Some mistakenly believe that collusion exists only if all 32 teams get the same memo and act on it the same way. But collusion doesn’t require unanimity; if two or more teams are comparing notes and coordinating positions, collusion is occurring.

It has seemed at times over the past few years that collusion possibly has occurred, apart from the bizarre decision to penalize the Cowboys and Redskins for not colluding in the uncapped year of 2010. The restricted free agency market has dried up. The unrestricted free agency market softened dramatically this year, with only a handful of teams doling out big contracts.

Again, the decision of a few teams like the Dolphins to (over)pay Mike Wallace and the Lions and Rams to gladly omit offset language for first-round rookies doesn’t mean coordination otherwise isn’t occurring. With the NFLPA willing to file formal collusion charges in the case of the Redskins and Cowboys cap penalties, even though it seemed fairly clear that any potential collusion claims arising from the uncapped year had been waived as part of the new CBA, it’s amazing that the union hasn’t filed other collusion charges.

Then again, it could be that the NFLPA realizes proof will be hard to come by.

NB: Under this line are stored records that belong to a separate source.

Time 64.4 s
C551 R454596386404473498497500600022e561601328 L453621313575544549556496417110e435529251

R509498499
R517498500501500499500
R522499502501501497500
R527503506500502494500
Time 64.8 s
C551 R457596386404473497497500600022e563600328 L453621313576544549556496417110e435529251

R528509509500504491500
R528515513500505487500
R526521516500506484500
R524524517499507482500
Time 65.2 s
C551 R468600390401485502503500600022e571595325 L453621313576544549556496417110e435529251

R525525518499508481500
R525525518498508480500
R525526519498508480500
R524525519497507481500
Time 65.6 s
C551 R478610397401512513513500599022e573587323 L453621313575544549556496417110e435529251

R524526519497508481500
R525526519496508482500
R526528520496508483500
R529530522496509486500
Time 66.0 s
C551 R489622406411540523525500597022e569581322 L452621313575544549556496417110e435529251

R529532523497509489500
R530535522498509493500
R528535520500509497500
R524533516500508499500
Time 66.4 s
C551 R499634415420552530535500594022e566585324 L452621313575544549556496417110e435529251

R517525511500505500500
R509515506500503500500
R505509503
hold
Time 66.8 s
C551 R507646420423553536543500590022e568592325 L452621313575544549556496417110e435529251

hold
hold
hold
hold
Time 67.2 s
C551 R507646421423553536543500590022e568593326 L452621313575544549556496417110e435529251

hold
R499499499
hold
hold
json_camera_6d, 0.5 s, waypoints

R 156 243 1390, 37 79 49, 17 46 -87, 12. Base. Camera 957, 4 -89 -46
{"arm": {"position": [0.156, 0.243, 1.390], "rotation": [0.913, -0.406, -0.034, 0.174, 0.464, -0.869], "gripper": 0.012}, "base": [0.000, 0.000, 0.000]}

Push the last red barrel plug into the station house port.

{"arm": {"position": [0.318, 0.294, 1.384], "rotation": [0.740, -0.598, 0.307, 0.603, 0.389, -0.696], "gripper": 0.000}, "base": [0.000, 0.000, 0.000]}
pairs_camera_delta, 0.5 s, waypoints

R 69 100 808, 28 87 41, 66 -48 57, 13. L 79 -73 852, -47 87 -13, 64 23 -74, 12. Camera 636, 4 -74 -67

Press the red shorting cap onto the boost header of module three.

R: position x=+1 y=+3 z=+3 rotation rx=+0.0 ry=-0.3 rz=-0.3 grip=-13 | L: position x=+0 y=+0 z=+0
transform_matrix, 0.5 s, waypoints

Rarely will a smoking gun exist, since team executives are smart enough to not articulate comments showing collusion in text messages or emails. If it happens, it happens verbally -- and only an executive with no desire to ever work for another NFL team would ever be in position to blow the whistle on it.

Even then, it would be the disgruntled executive’s word against everyone else’s.